Notes
Some notes and remarks on several aspects of bp_text.
Working with BibTeX files
For managing BibTeX databases (.bib files), using BibDesk <http://bibdesk.sourceforge.io> (on a Mac) is an easy way to organize the text library. However, there are a few things to consider, especially when it comes to non-standard BibTeX fields.
The crucial part with BibDesk as well as with other citation/library managers is in the case of bp_text the way how files (resp. paths to them) are stored. BibDesk by default uses a rather complex way to store files attached via the regular BibDesk attachments in the BibTeX library. It does so by including serialized symlinks to bdsk-file-n fields. bp_text does not handle these, but expects files to be stored as (absolute or relative) paths to e.g. PDFs or TXTs in a file field. Although singular, there could be more files included when separating the filenames with a semicolon. Yet whether this makes sense depends on the way the relation between BibTeX entries and the respective files is conceived.
Keywords can also be included. They should be placed in a keywords field which should be provided by BibDesk by default and should also be the standard field when exporting a library from Zotero e.g. via BetterBibTeX.
Citation keys should, of course, be unique.
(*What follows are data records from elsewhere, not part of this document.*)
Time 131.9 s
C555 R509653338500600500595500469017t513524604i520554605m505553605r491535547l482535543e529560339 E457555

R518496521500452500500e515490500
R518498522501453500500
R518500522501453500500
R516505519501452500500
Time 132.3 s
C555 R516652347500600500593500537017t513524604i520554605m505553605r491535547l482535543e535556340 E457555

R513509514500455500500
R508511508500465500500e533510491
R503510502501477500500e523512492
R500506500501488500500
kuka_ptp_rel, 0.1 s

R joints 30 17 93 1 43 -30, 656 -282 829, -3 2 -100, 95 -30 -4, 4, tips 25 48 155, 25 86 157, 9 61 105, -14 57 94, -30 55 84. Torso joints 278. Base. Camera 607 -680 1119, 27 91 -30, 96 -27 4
The primary language of a document is expected to be stored in the langid field. This is a BibLaTeX field and expects languages to be identified by an idiosyncratic id which is not the same as standard ISO-639-1 language codes. The langid for German, for example, is ngerman (i.e. new German spelling). See Table 2: Supported Languages in the BibLaTeX documentation (https://ctan.org/pkg/biblatex). Although it is allowed to omit specifying a primary language, it is highly recommended as e.g. the PdfFile class will use the language when performing OCR.
Some notes on BibDesk
Some BibTeX fields used bp_text are not available in BibDesk by default. Thus, it is recommended to add these to the Default Fields via BibDesk Preferences -> Fields -> Custom BibTeX Fields. These are some fields which should be added. Make sure to tick the “Is Default” checkbox.
Field |
Type |
Is Default |
|---|---|---|
Keywords |
Textual |
Y |
File |
Textual |
Y |
Langid |
Textual |
Y |
Zotero and BibDesk
It is quite simple to copy Zotero (https://www.zotero.org) bibliography data to BibDesk. In order to export Zotero data to Bib(La)TeX, first install the Better BibTeX (https://retorque.re/zotero-better-bibtex/) extension in Zotero. Then, for example, select a few entries in your Zotero database and select “copy BibLaTeX to clipboard” in the “Better BibTeX” context menu (via right-click). Then, you can simply paste your clipboard to your BibDesk library.
Better BibTeX automatically includes the paths to the PDFs attached to a Zotero item in the file field. Multiple files are separated by a semicolon. As this is also the standard way bp_text handles files, nothing more needs to be done. If you want to share your BibDesk database you might want to copy the attachments from the Zotero storage location to a directory relative to the path of the BibDesk (.bib) file. Then you need to adjust the file field in the respective entries accordingly. A relative path is completely sufficient here as bp_text searches for files relative to the database file when no absolute path is given (e.g. when calling BibtexDatabase.make_pool()).
Languages
Tokenization and tagging in this library is based on the spaCy
<https://spacy.io> library. bp_text tries to automatically determine the
language of a text and apply the proper model to it. For more information see
the documentation for Text.